Absolute Poker co-founder pleads guilty
Brent Beckley admitted knowingly arranging for US banks to process online gambling funds.

Brent Beckley, co-founder of and director of payments for Absolute Poker, has pleaded guilty to conspiracy charges and admitted he knew he was breaking the law when arranging for US banks to process online gambling funds.
Eight months after Beckley, and 10 others including the founders of PokerStars and Full Tilt Poker were indicted on charges including money laundering and illegal gambling offenses in a crackdown by the Department of Justice, the 31 year-old entered the plea in US District Court in Manhattan, saying he knew it was illegal to accept credit cards so that customers could gamble online.
“I knew that it was illegal to deceive the banks,” Beckley told Magistrate Judge Ronald Ellis in a plea deal that calls for him to receive a sentence of between a year and a year and a half in prison. Sentencing was set for 19 April next year.
On 15 April, now more commonly known as Black Friday, US prosecutors, in a document entitled US vs Scheinberg et al, accused PokerStars’ Isai Scheinberg and Paul Tate, Full Tilt’s Raymond Bitar and Nelson Burtnick and Absolute Poker/Ultimate Bet’s Scott Tom and Brent Beckley, as well as five others, of having allegedly: “[A]rranged for the money received from US gamblers to be disguised as payments to hundreds of non-existent online merchants purporting to sell merchandise such as jewelry and golf balls”.

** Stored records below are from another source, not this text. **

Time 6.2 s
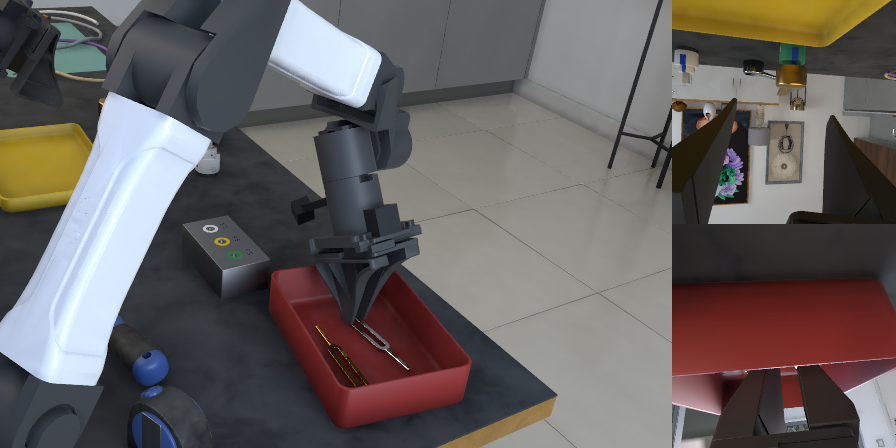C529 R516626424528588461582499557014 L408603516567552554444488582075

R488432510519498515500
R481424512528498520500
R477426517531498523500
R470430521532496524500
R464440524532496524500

In May Absolute Poker reached an agreement with the United States Attorney’s Office for the Southern District of New York to enable its US players to recover their money after games were interrupted by the criminal prosecution.
At the beginning of this month Black Friday indictees John Campos and Chad Elie attended a hearing to debate their motions to dismiss, however federal Judge Lewis Kaplan said: “I think it’s extraordinarily unlikely that the entire indictment will be dismissed.”
The duo had submitted their respective motions to dismiss in October, with their itemised arguments including claims that the Illegal Gambling Business Act is sufficiently vague in relation to online poker.
The announcement comes just one month after SunFirst Bank, the financial institution at the heart of the ongoing investigations which was formerly part-owned by Campos, was placed into receivership.
Fellow indictee Ira Rubin’s attorney was also present at the hearing, however Rubin is reportedly unlikely to go to trial after his attorney Stuart Meissner claimed to have reached “an agreement in principle with the government.”
Earlier this month PokerStars, Full Tilt Poker and Absolute Poker received a further extension to their deadline to respond to the amended civil complaint. Their new deadline is 2 January.